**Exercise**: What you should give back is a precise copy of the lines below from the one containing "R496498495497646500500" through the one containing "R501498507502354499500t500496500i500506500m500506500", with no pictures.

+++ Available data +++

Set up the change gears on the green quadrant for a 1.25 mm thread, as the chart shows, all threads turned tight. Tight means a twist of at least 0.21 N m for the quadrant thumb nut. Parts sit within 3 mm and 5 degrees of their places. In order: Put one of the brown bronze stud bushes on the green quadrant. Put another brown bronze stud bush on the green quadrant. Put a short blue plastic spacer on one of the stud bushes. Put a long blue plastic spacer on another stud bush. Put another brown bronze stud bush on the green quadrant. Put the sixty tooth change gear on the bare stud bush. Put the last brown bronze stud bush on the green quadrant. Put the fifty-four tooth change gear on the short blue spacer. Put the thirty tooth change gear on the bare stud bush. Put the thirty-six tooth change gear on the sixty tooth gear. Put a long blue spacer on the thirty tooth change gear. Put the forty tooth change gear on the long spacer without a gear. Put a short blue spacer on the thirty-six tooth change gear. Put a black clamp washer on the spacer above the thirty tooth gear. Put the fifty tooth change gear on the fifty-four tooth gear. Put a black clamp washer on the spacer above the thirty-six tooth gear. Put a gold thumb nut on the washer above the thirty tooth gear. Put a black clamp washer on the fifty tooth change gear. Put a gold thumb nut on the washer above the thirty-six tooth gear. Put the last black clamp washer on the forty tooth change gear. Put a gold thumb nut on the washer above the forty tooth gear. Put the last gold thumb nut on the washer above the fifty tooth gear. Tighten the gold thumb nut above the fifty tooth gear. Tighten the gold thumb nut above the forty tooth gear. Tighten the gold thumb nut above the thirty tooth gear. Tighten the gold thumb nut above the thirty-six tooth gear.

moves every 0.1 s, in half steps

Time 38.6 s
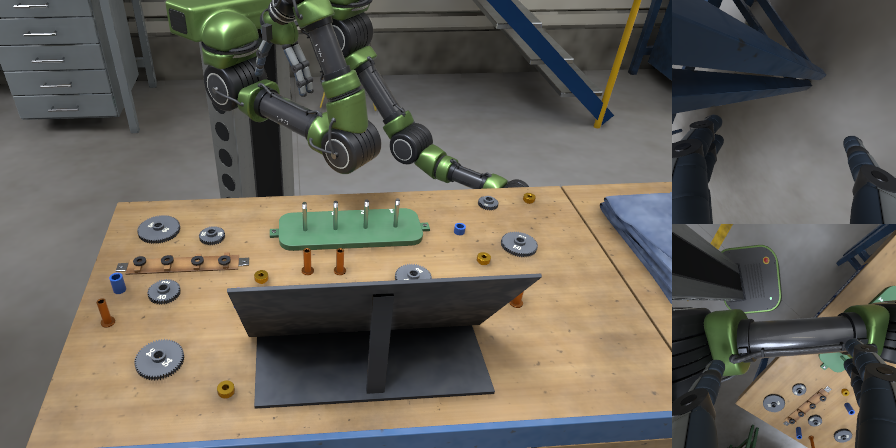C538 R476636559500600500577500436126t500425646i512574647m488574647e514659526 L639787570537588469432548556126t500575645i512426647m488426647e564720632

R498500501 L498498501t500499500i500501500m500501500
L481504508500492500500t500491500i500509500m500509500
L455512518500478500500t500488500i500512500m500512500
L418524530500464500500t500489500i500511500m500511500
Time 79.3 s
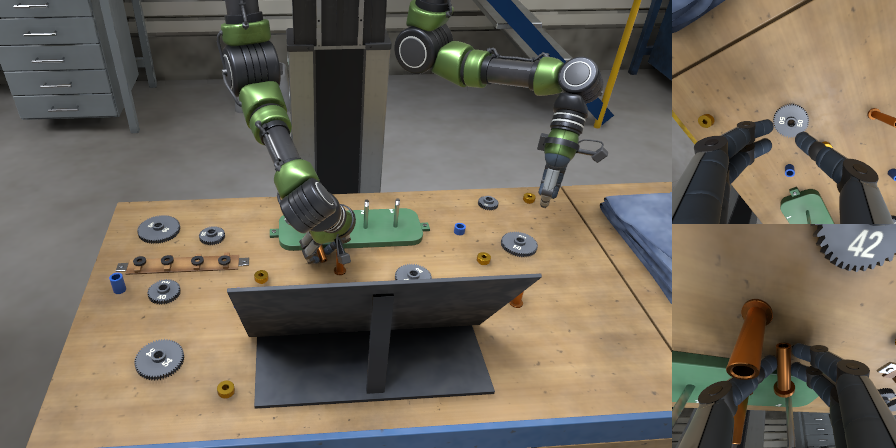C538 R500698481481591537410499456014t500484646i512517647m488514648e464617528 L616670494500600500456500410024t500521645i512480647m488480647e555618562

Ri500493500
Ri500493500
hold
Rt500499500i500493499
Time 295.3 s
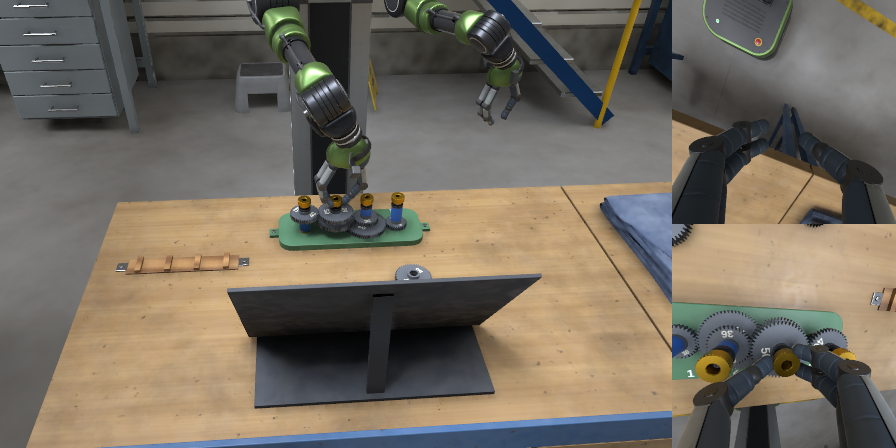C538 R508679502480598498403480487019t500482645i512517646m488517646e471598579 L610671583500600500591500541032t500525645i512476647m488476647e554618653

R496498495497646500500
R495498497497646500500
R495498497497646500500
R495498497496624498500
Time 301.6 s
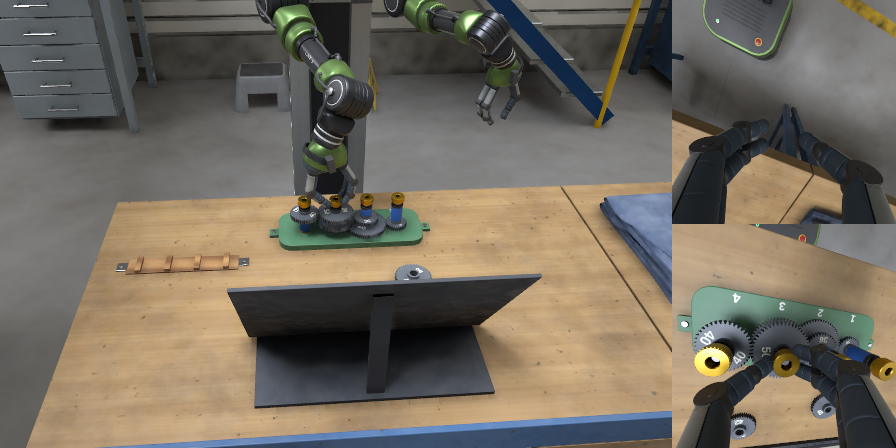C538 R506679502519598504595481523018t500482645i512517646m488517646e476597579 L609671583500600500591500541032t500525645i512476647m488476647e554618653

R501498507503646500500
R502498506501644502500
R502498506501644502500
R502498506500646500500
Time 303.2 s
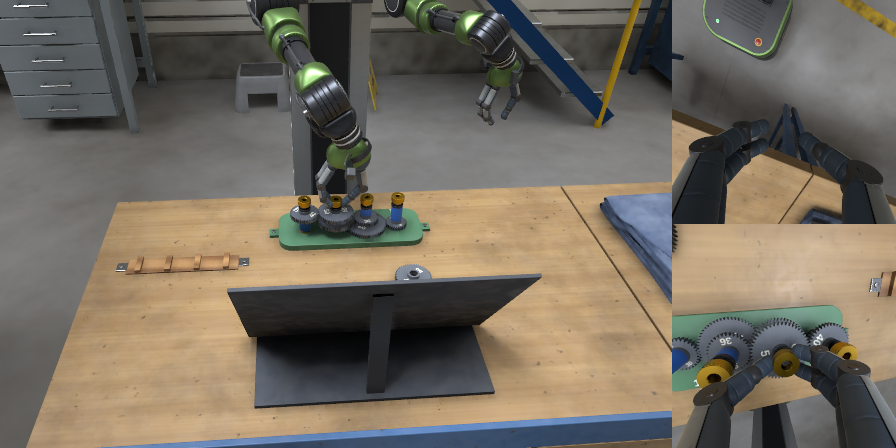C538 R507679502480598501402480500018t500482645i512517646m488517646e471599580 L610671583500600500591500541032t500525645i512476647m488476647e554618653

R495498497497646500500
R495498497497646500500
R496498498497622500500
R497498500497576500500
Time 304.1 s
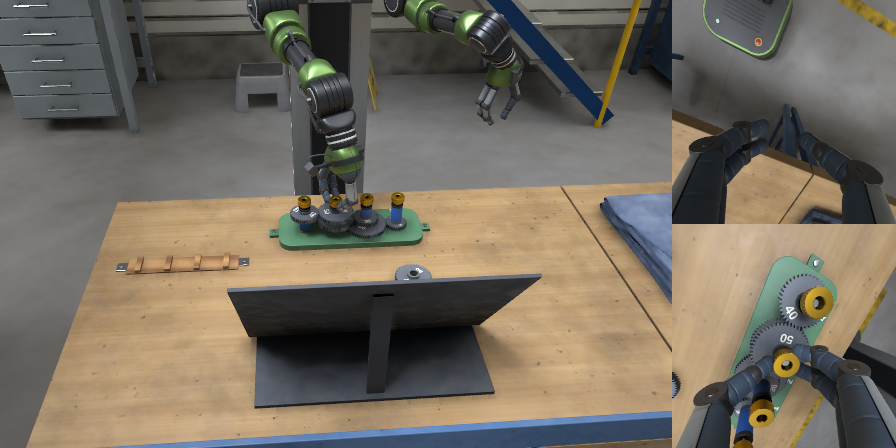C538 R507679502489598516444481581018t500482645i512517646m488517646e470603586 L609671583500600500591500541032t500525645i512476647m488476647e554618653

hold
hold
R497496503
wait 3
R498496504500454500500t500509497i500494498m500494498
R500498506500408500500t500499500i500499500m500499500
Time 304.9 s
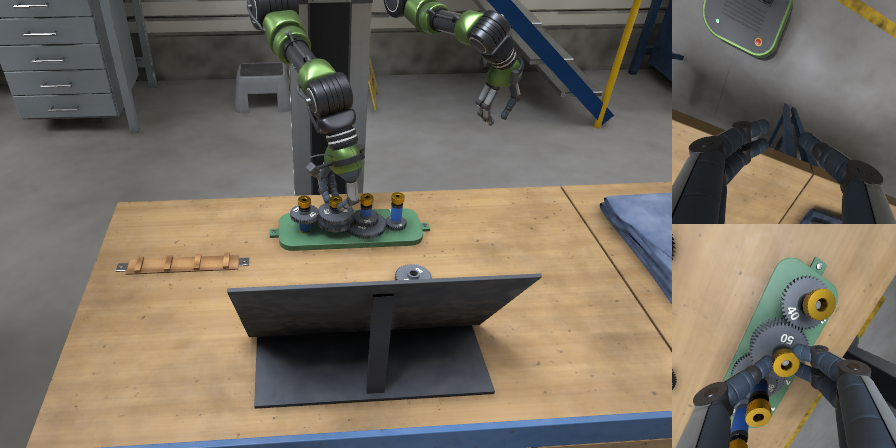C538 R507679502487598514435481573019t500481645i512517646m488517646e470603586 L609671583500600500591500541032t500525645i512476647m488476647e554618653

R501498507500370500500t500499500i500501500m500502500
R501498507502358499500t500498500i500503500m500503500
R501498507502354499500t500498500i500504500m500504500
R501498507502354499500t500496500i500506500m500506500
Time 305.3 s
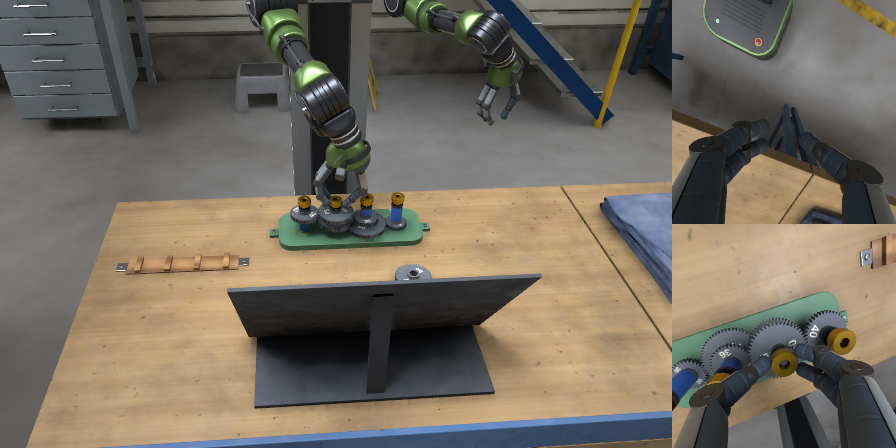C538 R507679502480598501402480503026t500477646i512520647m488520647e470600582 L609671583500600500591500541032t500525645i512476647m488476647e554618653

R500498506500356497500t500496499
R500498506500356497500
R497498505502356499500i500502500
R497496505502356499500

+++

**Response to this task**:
R496498495497646500500
R495498497497646500500
R495498497497646500500
R495498497496624498500
Time 301.6 s
C538 R506679502519598504595481523018t500482645i512517646m488517646e476597579 L609671583500600500591500541032t500525645i512476647m488476647e554618653

R501498507503646500500
R502498506501644502500
R502498506501644502500
R502498506500646500500
Time 303.2 s
C538 R507679502480598501402480500018t500482645i512517646m488517646e471599580 L610671583500600500591500541032t500525645i512476647m488476647e554618653

R495498497497646500500
R495498497497646500500
R496498498497622500500
R497498500497576500500
Time 304.1 s
C538 R507679502489598516444481581018t500482645i512517646m488517646e470603586 L609671583500600500591500541032t500525645i512476647m488476647e554618653

hold
hold
R497496503
wait 3
R498496504500454500500t500509497i500494498m500494498
R500498506500408500500t500499500i500499500m500499500
Time 304.9 s
C538 R507679502487598514435481573019t500481645i512517646m488517646e470603586 L609671583500600500591500541032t500525645i512476647m488476647e554618653

R501498507500370500500t500499500i500501500m500502500
R501498507502358499500t500498500i500503500m500503500
R501498507502354499500t500498500i500504500m500504500
R501498507502354499500t500496500i500506500m500506500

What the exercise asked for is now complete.